De acordo com dados da estação meteorológica do Centro Estadual de Diagnóstico e Pesquisa em Fruticultura (CEFRUTI), o acumulado de chuva no verão chegou a 491 milímetros, superando em 41 mm a média histórica

Foto: Divulgação

Com o início do outono no dia 20 de março, encerrou-se oficialmente o verão 2025/2026 em Veranópolis. O período foi marcado por variações climáticas significativas, com volume de chuva acima da média, temperaturas elevadas e uma distribuição irregular das precipitações ao longo dos meses.

De acordo com dados da estação meteorológica do Centro Estadual de Diagnóstico e Pesquisa em Fruticultura (CEFRUTI), o acumulado de chuva no verão chegou a 491 milímetros, superando em 41 mm a média histórica.

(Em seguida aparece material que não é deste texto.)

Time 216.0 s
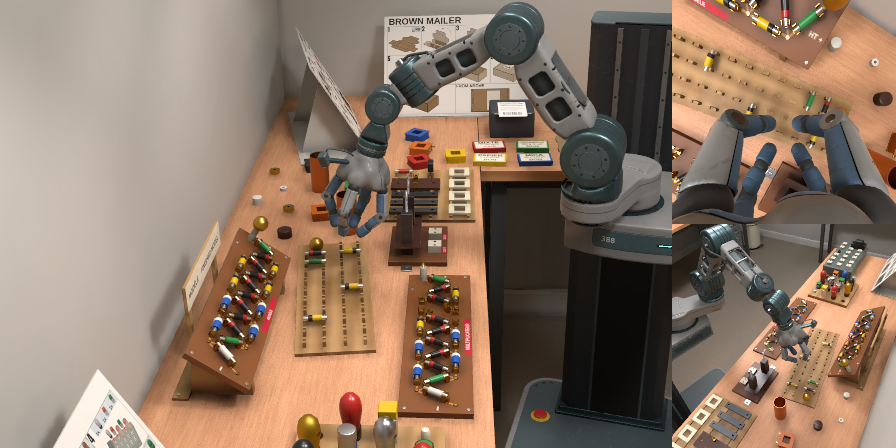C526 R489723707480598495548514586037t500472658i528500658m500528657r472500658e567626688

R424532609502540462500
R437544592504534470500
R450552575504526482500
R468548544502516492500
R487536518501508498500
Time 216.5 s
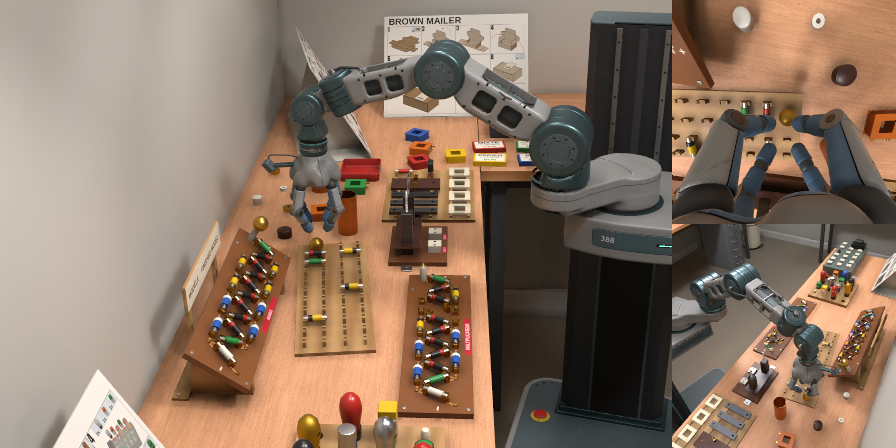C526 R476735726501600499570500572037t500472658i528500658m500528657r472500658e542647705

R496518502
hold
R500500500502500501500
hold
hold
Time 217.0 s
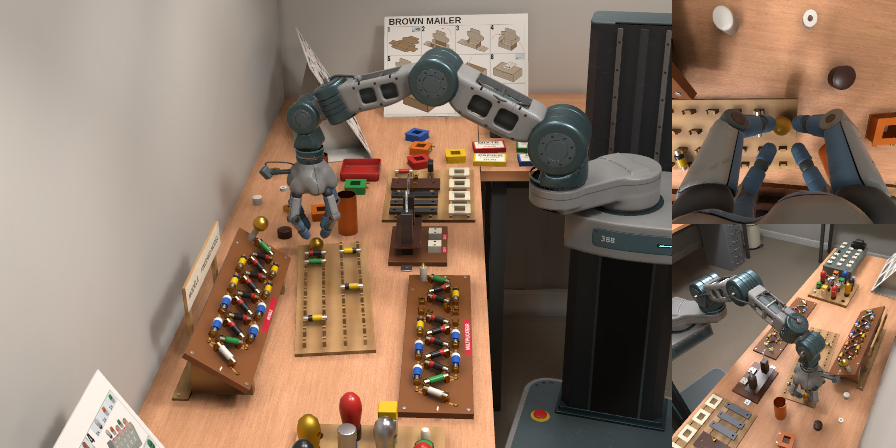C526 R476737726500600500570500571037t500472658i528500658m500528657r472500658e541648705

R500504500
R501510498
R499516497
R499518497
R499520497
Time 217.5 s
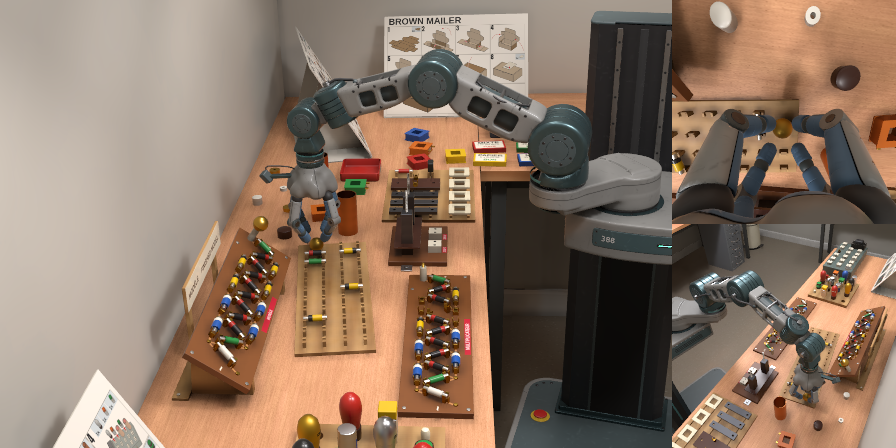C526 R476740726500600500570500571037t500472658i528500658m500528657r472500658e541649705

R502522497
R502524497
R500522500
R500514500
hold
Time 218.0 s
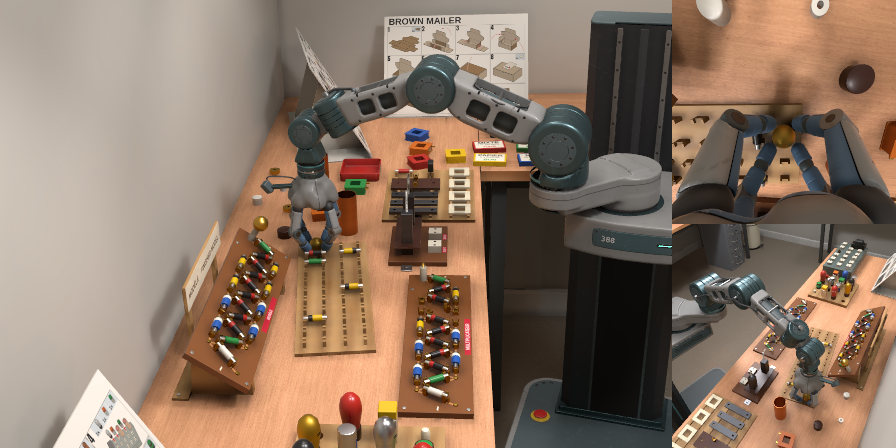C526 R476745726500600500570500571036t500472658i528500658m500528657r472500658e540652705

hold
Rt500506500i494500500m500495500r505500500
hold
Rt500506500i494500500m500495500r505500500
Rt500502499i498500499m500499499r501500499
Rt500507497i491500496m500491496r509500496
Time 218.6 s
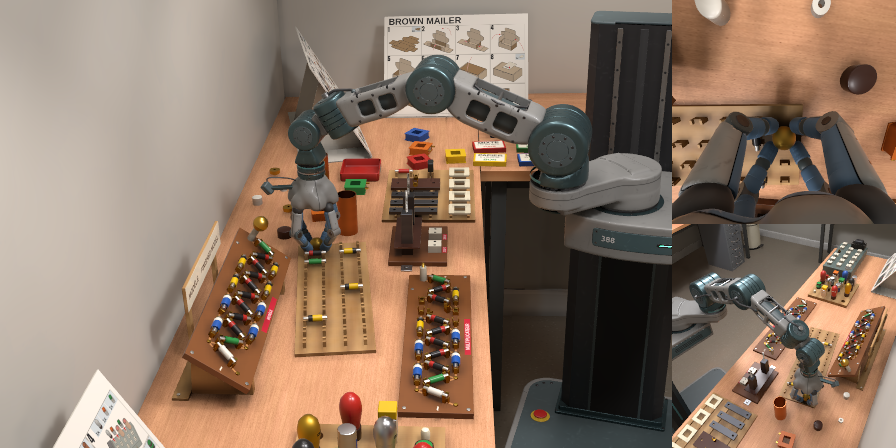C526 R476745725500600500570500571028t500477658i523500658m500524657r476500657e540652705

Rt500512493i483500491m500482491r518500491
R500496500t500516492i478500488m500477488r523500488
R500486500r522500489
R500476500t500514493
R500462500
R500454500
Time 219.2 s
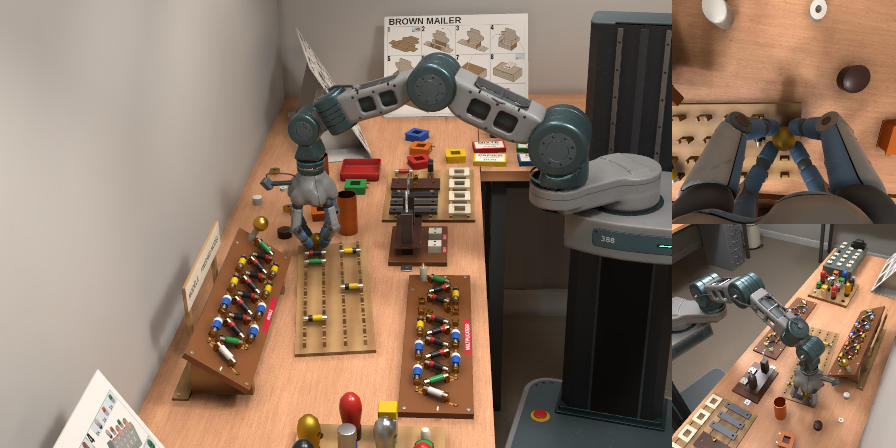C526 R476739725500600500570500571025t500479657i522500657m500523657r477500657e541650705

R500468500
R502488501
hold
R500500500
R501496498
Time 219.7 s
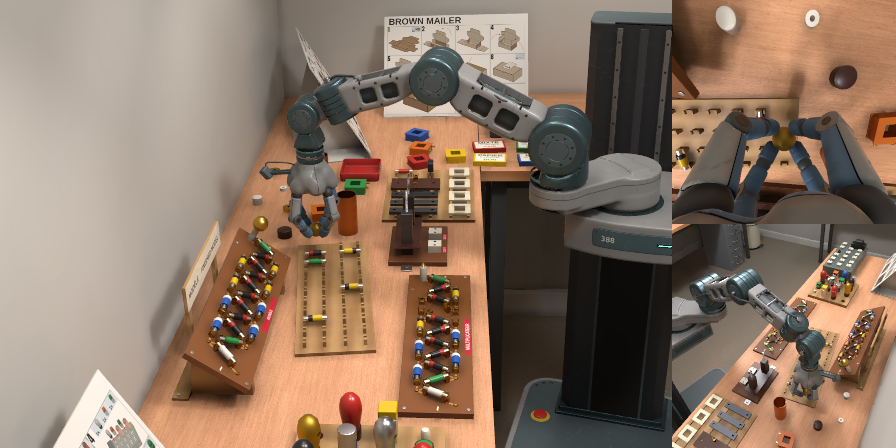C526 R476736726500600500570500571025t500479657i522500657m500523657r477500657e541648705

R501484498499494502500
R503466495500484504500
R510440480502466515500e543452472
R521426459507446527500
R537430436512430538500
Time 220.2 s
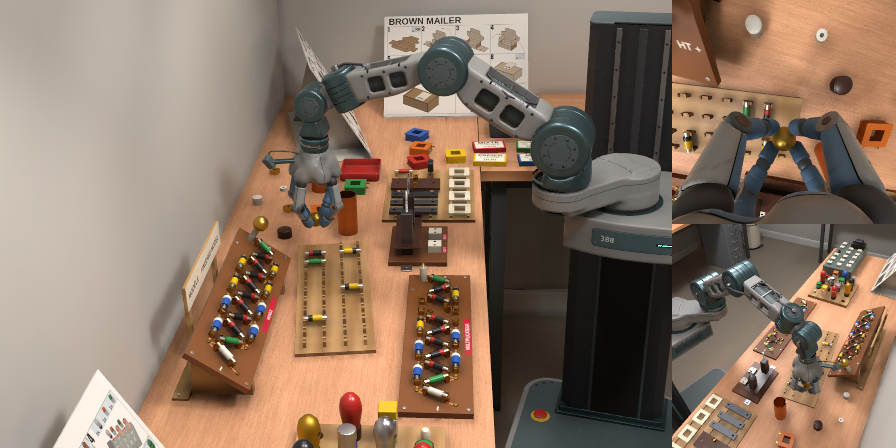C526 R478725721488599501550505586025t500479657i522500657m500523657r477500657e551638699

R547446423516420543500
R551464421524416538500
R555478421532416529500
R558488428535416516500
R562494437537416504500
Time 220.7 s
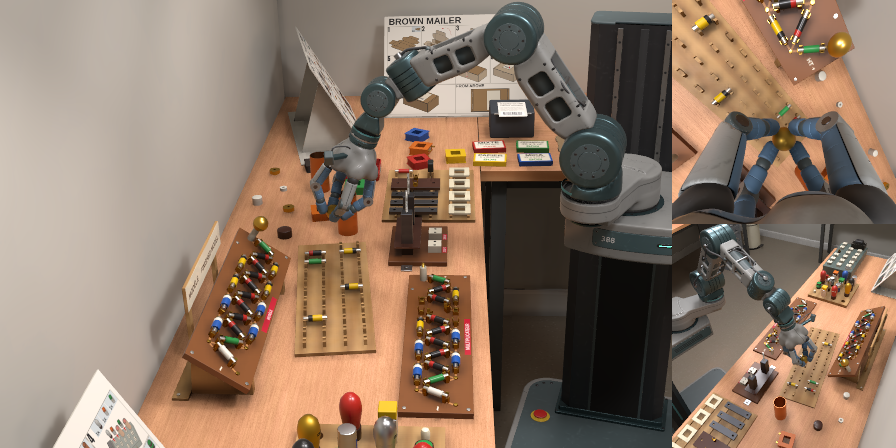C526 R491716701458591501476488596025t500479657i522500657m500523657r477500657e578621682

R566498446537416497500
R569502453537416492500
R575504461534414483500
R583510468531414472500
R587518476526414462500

Apesar disso, o comportamento das precipitações foi desigual: dezembro concentrou mais da metade da chuva do verão, com 284 mm, sendo considerado um mês extremamente chuvoso e o oitavo dezembro mais úmido desde 1956.

Já janeiro e fevereiro apresentaram cenário oposto, com volumes abaixo da média e redução significativa no número de dias com chuva. Em fevereiro, por exemplo, houve apenas seis dias com precipitação, o que resultou em períodos prolongados de estiagem.

Essa irregularidade na distribuição da chuva trouxe reflexos diretos para o setor agrícola, especialmente em lavouras e pomares não irrigados, que enfrentaram déficit hídrico em momentos importantes do desenvolvimento das culturas.

Outro destaque do verão foi o comportamento das temperaturas. A média geral ficou 0,8°C acima do normal, com destaque para dezembro e fevereiro, que registraram desvios positivos mais acentuados. As máximas chegaram a 33°C, enquanto as mínimas atingiram 9,8°C ao longo da estação.

A radiação solar e a insolação também tiveram papel importante no período. Em média, o verão contou com 8,5 horas diárias de sol, com picos superiores a 13 horas em alguns dias. Janeiro se destacou como o mês com maior disponibilidade de radiação solar.

No setor vitivinícola, as condições foram consideradas favoráveis. O índice heliopluviométrico da safra 2025/2026 foi de 1,5, indicando cenário positivo para a maturação das uvas, especialmente nos meses de janeiro e fevereiro, quando as condições foram classificadas como ótimas.